ABD'li akademisyenler, analistler ve politika yapıcılar, Orta Doğu'yu ayrı bir coğrafi alan olarak daha az ve daha geniş sosyal güçlerin ve güç akışı için değişen rekabetlerin içinden geçtiği akışkan bir devletler ve nüfuslar topluluğu olarak daha çok anlamaya başlasalardı, bu son gelişmelerin çoğu çok daha az şaşırtıcı görünürdü.. Geleneksel Ortadoğu'nun ötesinde düşünmek, yalnızca unutulmuş tarihin kurtarılmasını gerektireceği için değil, aynı zamanda sahada hızla değişen gerçeklerin daha iyi anlaşılmasına yol açacağı için de Washington için doğrudan analitik ve stratejik faydalar sağlayacaktır.

YENİ BİR PARADİGMA ŞART

Ancak bölgeler arası bir yaklaşımın riskleri vardır.
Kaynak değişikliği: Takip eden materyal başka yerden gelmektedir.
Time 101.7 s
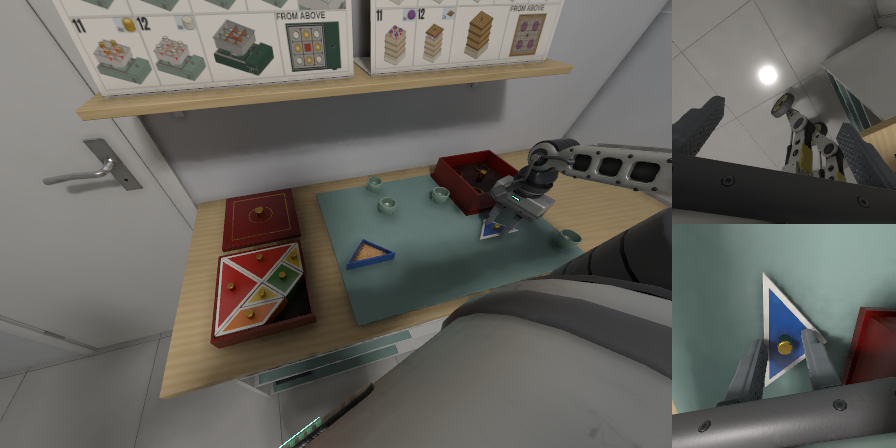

Sadece Pentagon'un daha geniş bölge tanımını benimsemek, son yirmi yılda Afganistan ve Orta Doğu'daki başarısız ABD politikalarının çoğunu karakterize eden güvenlik odaklı odağı yeniden üretebilir. Bu bir trajedi olurdu. Bölgeler arası bir mercek, akademisyenlerin ve politika yapıcıların yalnızca eski paradigmaların ötesine geçmelerine değil, aynı zamanda ABD'nin yurtdışında kalkınmayı ve iyi yönetişimi nasıl desteklediğini yeniden düşünmelerine de izin vermelidir.

Washington'un Afrika ve Avrupa'nın göç krizine daha etkili bir yanıt üretmesine, dünya güçlerini Libya ve Yemen'in yıkıcı savaşlarına yanıt vermek için daha iyi pozisyon almasına ve işbirliğinin çok daha anlamlı olacağı alanlarda ve konularda Çin ile gereksiz çatışmalardan kaçınmasına yardımcı olabilir.
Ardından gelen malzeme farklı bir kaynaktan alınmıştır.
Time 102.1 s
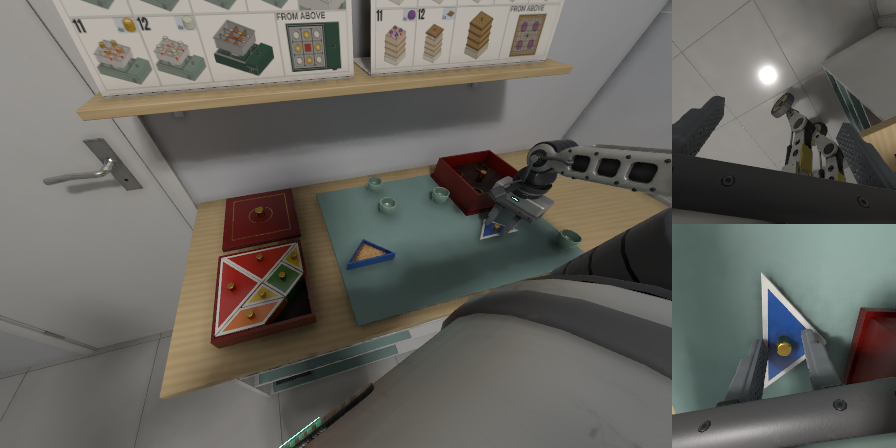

Ortadoğu ile ilgili eski kültürel ve politik varsayımları terk etmek ve bölgeyi daha geniş bir küresel bağlamda görmek, ABD ve müttefiklerinin sonunda insan haklarını savunmak ve orada gerçek demokratik değişimi teşvik etmek konusunda ciddileşmelerini sağlayabilir.

Washington, bölgenin modası geçmiş bir konseptinde kilitli kalarak, Orta Doğu'nun ana oyuncularının davranış ve çıkarlarına ilişkin anlayışını kaybetme riskiyle karşı karşıyadır; Çin gibi diğer küresel güçlerin oradaki eylemlerini yanlış anlamak; ve bir Amerikan geri çekilmesinin etkilerini abartmak gibi.

Orta Doğu'nun ötesini düşünmek zor olacak: Birikmiş uzmanlık, derinden içselleştirilmiş düşünce kalıpları ve yerleşik bürokratik yapıların hepsi bu yolda engel olarak duruyor. Ancak küresel gücün ve bölgesel uygulamanın değişen dinamikleri, birçok önde gelen Orta Doğu devletini hızla yeniden yönlendiriyor ve izledikleri harita artık Washington'un değil; harita kendilerine ait. Onu okumayı öğrenmek artık Washington'a kalmış.